Несколько раз они целовались в подъезде, в парке, в темном коридоре универа. Ясмин всегда следила за тем, чтобы поблизости не было никого, она не выносила открытого проявления чувств на публике, считала это дурным тоном и презрительно отзывалась о девушках, которые откровенно флиртовали с парнями. Едва Влад впервые попытался поцеловать ее на улице, она сразу дала ему понять, что не так воспитана и презирает подобные отношения. Но зато когда она позволяла ему себя поцеловать, и ее упругие губы цвета граната касались его губ, на него накатывала такая мощная волна блаженства, что он, в буквальном смысле слова, мгновенно переносился с грешной земли на седьмое небо, где в наше, пронизанное скепсисом время, теперь, очевидно, располагаются райские кущи.
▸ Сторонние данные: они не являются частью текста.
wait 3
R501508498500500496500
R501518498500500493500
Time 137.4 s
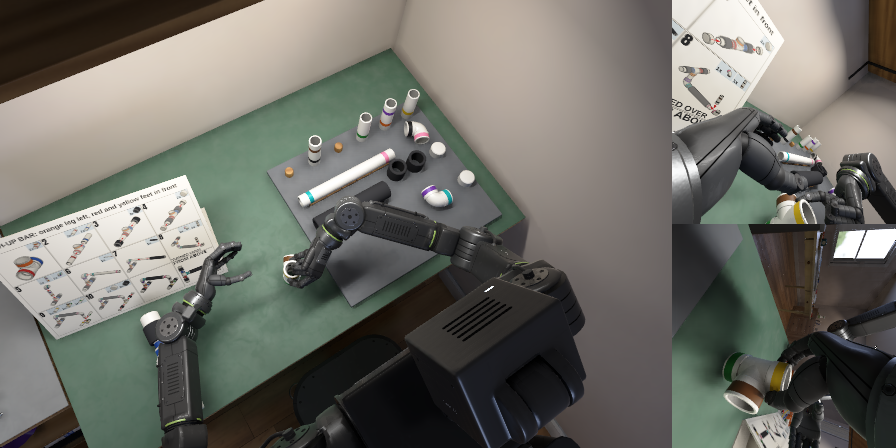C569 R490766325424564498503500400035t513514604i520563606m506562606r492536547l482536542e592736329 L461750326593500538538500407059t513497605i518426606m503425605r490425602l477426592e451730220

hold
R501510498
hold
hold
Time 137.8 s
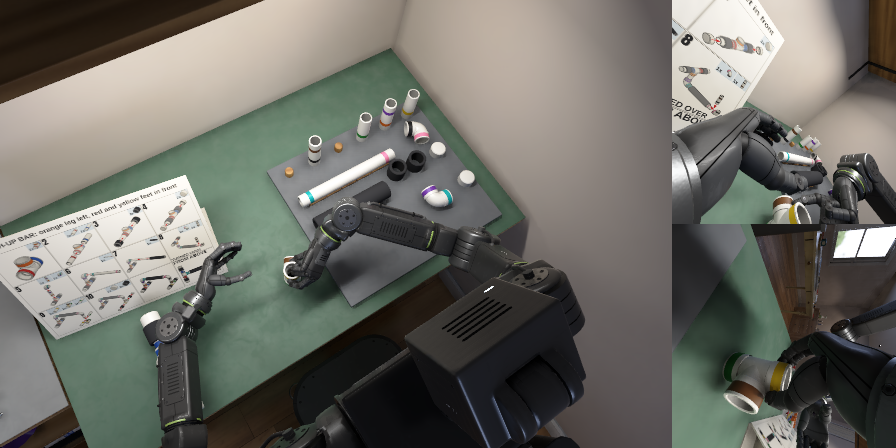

Одним мрачным октябрьским вечером после занятий Влад дожидался Ясмин в университетском фойе, а когда она наконец появилась, проводил сначала до метро, а потом, не в силах расстаться, и до самого дома. Обычно они пересекали огороженный двор с высокими деревьями и останавливались у ее подъезда, потом дверь за ней закрывалась, а он еще некоторое время, не отрываясь, глядел на эти мощные дубовые врата с литой бронзовой ручкой, представляя, как она поднимается к себе по лестнице. Однако на этот раз, когда снабженная домофоном дверь распахнулась с приятным мелодичным звуком, девушка неожиданно взяла его за руку и потянула за собой. Удивленный Влад не сразу сообразил, что его приглашают войти, и слегка притормозил, упираясь, но тотчас устремился следом.
Ясмин поздоровалась с консьержем, который бросил на парня изучающий взгляд, потом приветственно кивнул ей. По широкой мраморной лестнице поднялись на третий этаж, она отперла дверь и шагнула в полутемную прихожую размером с большую комнату в стандартной квартире Влада. Они повесили куртки на вешалку, Ясмин скинула зимние сапоги и надела вышитые тапки с загнутыми носками. Такие же яркие туфли, только большего размера, придвинула Владу. Он с интересом уставился на них.